Federal Reserve Governor Waller supports current pace of balance sheet drawdown
Investing.com -- Federal Reserve Board Governor Christopher J. Waller expressed his support for no change in the federal funds target range during the most recent Federal Open Market Committee (FOMC) meeting. Waller also voiced his preference to maintain the current pace of decline in securities holdings.
According to Waller, reducing the Federal Reserve’s balance sheet is a crucial step toward normalizing monetary policy implementation and reducing unnecessary reserves in the banking system. He stated that slowing further or stopping the redemption of securities holdings would be appropriate as the banking system approaches a sufficient level of reserves. However, Waller emphasized that this point has not yet been reached, as reserve balances currently exceed $3 trillion.
Waller highlighted that there is no evidence from money market indicators or his outreach conversations suggesting that the banking system is nearing a sufficient level of reserves. The Committee slowed the pace of redemptions in June 2024 to facilitate a smooth transition to the appropriate level of securities holdings needed to efficiently and effectively implement monetary policy. Waller affirmed his belief that this pace remains suitable.
In the event of unanticipated disturbances to reserve demand during the process of balance sheet normalization, Waller stated that the Federal Reserve System has a variety of tools to address such developments. He suggested that, instead of altering the current pace of balance sheet reduction, the Federal Reserve should rely on these tools and develop a contingency plan for responding to short-term strains.
Waller also stated that a plan is still necessary, even with the decision to slow the pace of runoff at the meeting, in case a disturbance occurs in the future. He stressed that good process leads to good outcomes and that effective contingency planning helps avoid disruptions to markets and the FOMC’s efforts to achieve economic objectives.
On Wednesday, the Federal Reserve decided to keep interest rates steady. However, U.S. central bank policymakers indicated they still anticipate reducing borrowing costs by half a percentage point by the end of this year due to slowing economic growth and a potential downturn in inflation.
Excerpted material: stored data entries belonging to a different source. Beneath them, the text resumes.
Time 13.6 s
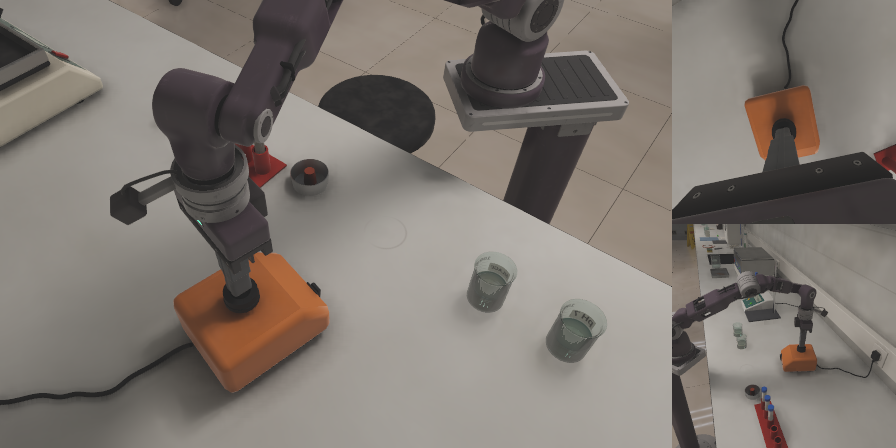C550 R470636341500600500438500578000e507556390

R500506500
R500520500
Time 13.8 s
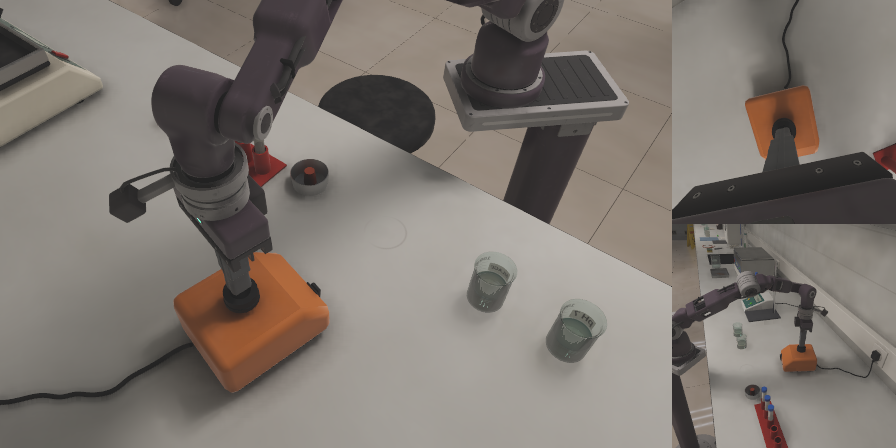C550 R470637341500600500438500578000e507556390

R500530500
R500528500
Federal Reserve officials marked up their outlook for inflation this year, expecting their preferred measure of price increases to end the year at 2.7%, compared to the 2.5% pace anticipated in December. The Fed targets inflation at 2%.
The Federal Open Market Committee also marked down the outlook for economic growth for this year from 2.1% to 1.7%, expecting slightly higher unemployment by the end of this year. The Fed also announced plans to slow the ongoing drawdown of its balance sheet, known as quantitative tightening, starting next month.